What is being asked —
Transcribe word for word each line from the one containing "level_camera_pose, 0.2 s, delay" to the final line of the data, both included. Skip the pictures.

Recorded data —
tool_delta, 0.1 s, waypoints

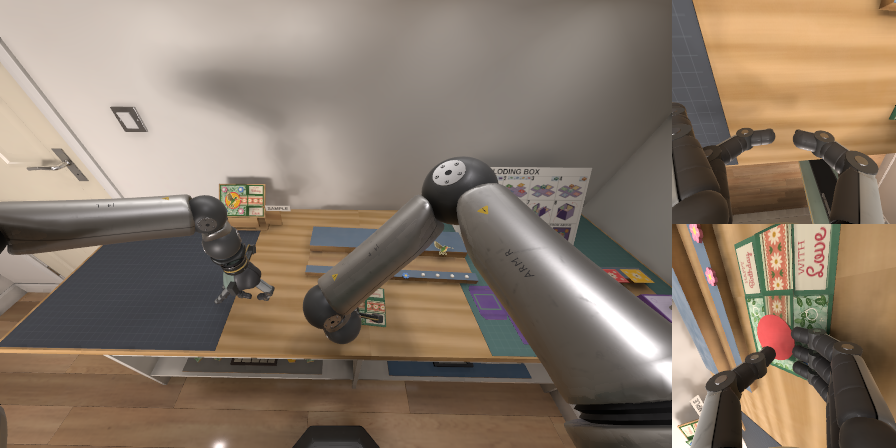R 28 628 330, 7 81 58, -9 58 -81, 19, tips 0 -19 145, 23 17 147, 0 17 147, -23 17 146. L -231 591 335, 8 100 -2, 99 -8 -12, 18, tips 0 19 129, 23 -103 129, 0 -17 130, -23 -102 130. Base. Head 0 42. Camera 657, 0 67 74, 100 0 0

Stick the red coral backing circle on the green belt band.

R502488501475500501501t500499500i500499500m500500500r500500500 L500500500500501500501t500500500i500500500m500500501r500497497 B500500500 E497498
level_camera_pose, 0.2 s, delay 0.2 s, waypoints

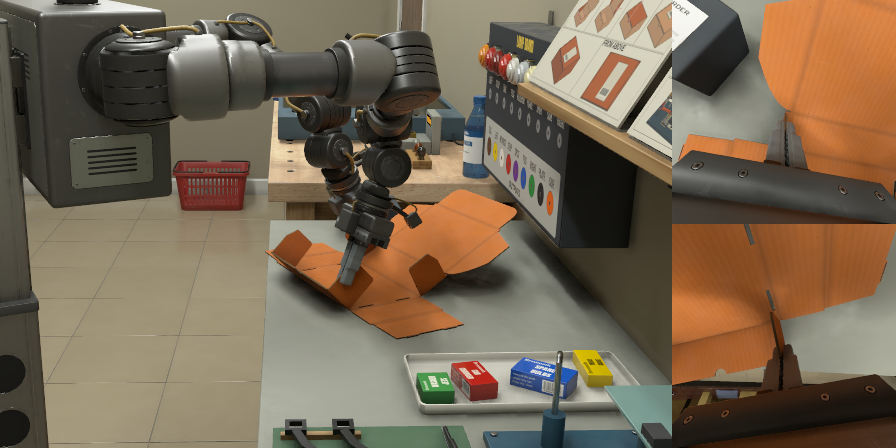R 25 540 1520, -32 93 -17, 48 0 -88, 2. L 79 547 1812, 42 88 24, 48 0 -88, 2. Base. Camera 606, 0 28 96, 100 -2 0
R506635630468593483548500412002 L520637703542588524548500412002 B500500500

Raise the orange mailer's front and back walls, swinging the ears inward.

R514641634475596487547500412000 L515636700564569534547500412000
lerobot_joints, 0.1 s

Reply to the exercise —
level_camera_pose, 0.2 s, delay 0.2 s, waypoints

R 25 540 1520, -32 93 -17, 48 0 -88, 2. L 79 547 1812, 42 88 24, 48 0 -88, 2. Base. Camera 606, 0 28 96, 100 -2 0
R506635630468593483548500412002 L520637703542588524548500412002 B500500500

Raise the orange mailer's front and back walls, swinging the ears inward.

R514641634475596487547500412000 L515636700564569534547500412000
lerobot_joints, 0.1 s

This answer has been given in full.